Mohammad Yahya sebelum memeluk Islam, pernah menjabat Ketua Sekolah Tinggi 
Theologia Calvinis di Sorong tahun 2000-2004. Saat itu juga ia sebagai pendeta 
dengan status sebagai pelayan umum dan terdaftar pada Badan Pengelola Am Sinode 
GKI di tanah Papua, Wilayah VI Sorong-Kaimana. Ia menetap di Sorong sejak tahun 
1997. Tahun 2004 ia kemudian pindah ke Balikpapan. Di sana ia menjadi dosen di 
Universitas Balikpapan (Uniba) sampai tahun 2006. Yahya menginjakkan kaki di 
kota Cengkeh, Tolitoli, tanggal 16 Agustus 2006. 
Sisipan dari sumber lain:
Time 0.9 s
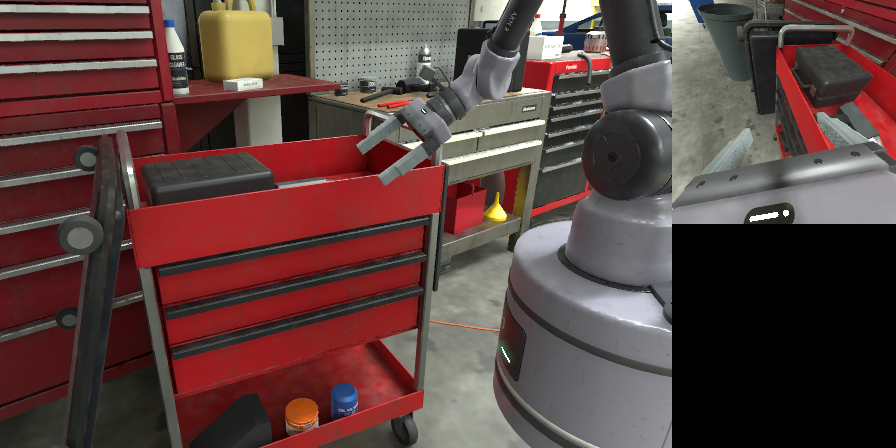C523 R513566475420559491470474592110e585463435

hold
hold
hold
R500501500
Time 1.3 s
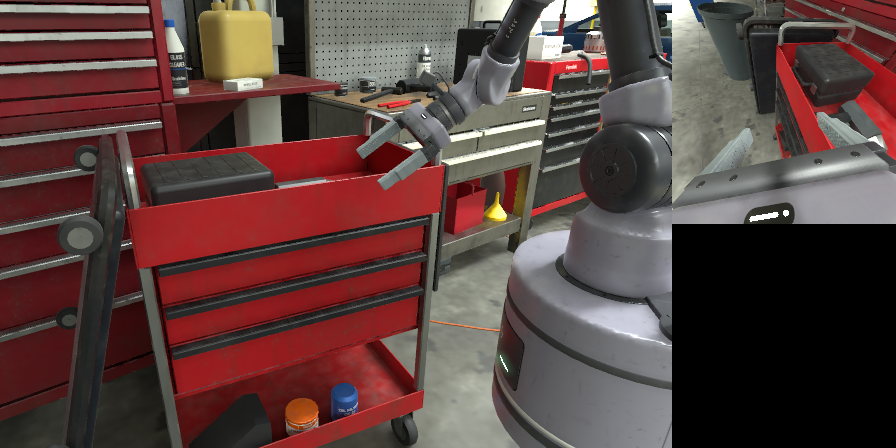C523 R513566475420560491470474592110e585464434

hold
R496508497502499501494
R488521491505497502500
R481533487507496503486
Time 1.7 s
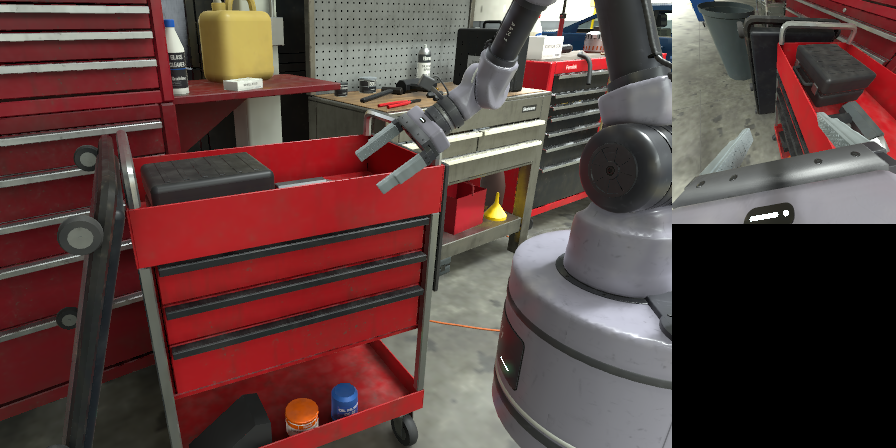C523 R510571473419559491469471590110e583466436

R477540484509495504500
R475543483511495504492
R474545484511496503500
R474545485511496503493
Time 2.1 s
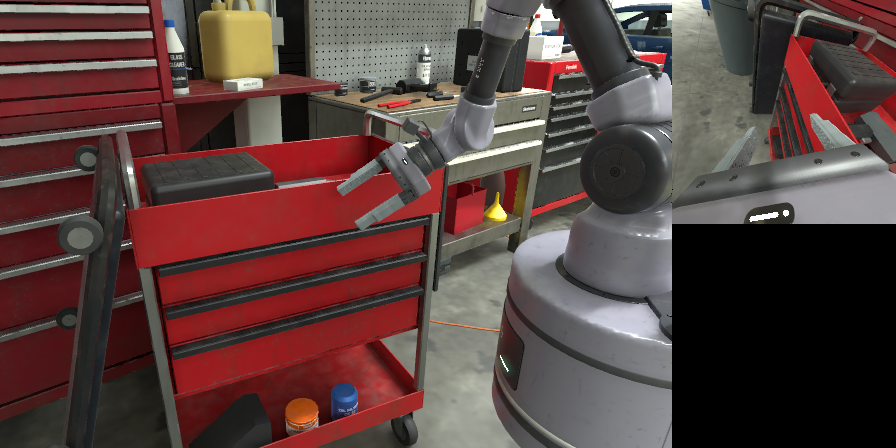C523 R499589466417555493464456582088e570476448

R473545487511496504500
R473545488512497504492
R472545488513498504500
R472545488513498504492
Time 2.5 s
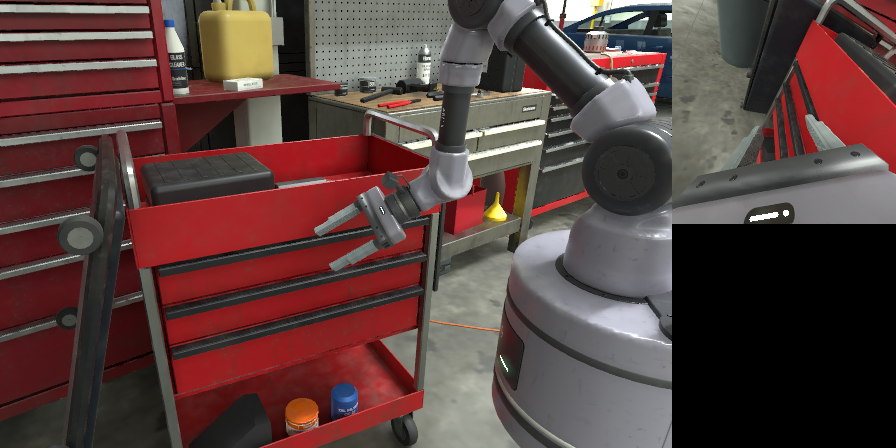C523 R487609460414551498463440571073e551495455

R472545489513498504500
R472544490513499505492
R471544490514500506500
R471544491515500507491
Sambil menunggu kedatangan Yahya, ibu Ani mempersilakan Radar Sulteng masuk ke 
rumahnya. Sebagai tetangga, Ibu Ani tahu banyak aktivitas yang terjadi rumah 
kontrakan Yahya. “Pak Yahya pindah di sini kira-kira baru tiga minggu lalu. 
Sejak pindah, di sini rame terus. Orang-orang bergantian datang. Ada yang 
datang dengan keluarganya. Malah ada yang rombongan dengan truk dan Kijang 
pickup. Karena rame sekali terpaksa dibuat sabua (tenda, red) dan drop kursi 
dari kantor Lurah Tuweley,” cerita ibu Ani. 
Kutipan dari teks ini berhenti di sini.